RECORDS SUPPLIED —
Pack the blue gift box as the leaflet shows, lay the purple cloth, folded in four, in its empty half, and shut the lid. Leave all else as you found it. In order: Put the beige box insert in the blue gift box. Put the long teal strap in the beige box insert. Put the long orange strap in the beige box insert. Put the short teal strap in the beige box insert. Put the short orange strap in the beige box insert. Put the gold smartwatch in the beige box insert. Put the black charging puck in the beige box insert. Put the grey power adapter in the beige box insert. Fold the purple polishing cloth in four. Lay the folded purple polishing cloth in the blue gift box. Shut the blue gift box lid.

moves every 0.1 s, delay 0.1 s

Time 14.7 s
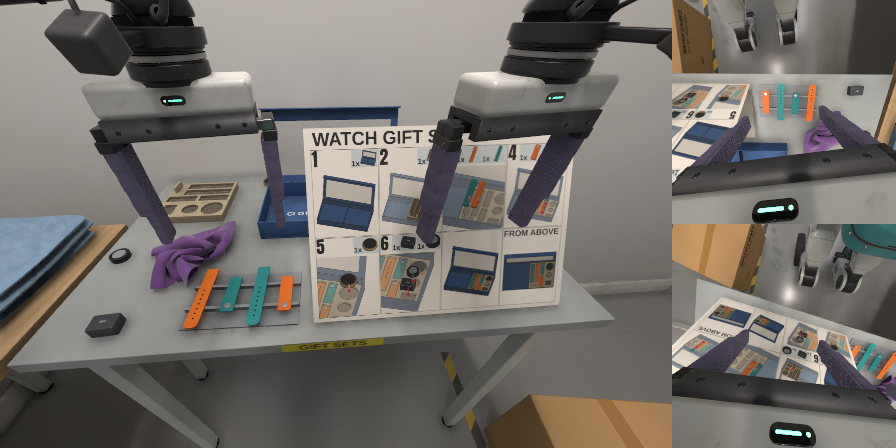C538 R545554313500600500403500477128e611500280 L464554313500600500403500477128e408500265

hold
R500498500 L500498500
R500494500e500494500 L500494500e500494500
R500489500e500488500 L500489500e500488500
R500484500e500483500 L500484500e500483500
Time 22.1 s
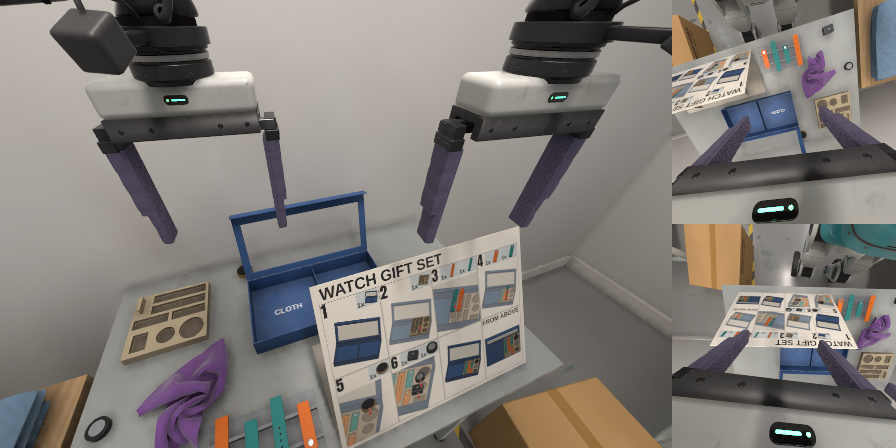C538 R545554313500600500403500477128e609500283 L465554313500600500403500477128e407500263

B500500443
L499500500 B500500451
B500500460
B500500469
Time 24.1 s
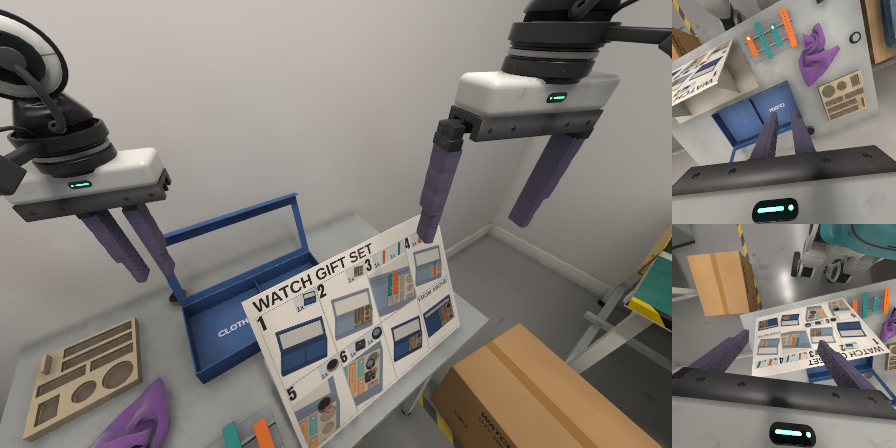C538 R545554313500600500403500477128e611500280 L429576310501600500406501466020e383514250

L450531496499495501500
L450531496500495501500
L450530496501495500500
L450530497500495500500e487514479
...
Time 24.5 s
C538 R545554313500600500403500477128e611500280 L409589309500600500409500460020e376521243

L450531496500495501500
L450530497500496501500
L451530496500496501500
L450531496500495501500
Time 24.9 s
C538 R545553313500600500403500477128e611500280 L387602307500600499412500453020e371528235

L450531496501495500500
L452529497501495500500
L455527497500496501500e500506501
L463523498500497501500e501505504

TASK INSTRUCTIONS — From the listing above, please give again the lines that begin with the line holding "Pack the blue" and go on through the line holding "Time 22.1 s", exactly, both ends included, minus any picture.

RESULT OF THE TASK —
Pack the blue gift box as the leaflet shows, lay the purple cloth, folded in four, in its empty half, and shut the lid. Leave all else as you found it. In order: Put the beige box insert in the blue gift box. Put the long teal strap in the beige box insert. Put the long orange strap in the beige box insert. Put the short teal strap in the beige box insert. Put the short orange strap in the beige box insert. Put the gold smartwatch in the beige box insert. Put the black charging puck in the beige box insert. Put the grey power adapter in the beige box insert. Fold the purple polishing cloth in four. Lay the folded purple polishing cloth in the blue gift box. Shut the blue gift box lid.

moves every 0.1 s, delay 0.1 s

Time 14.7 s
C538 R545554313500600500403500477128e611500280 L464554313500600500403500477128e408500265

hold
R500498500 L500498500
R500494500e500494500 L500494500e500494500
R500489500e500488500 L500489500e500488500
R500484500e500483500 L500484500e500483500
Time 22.1 s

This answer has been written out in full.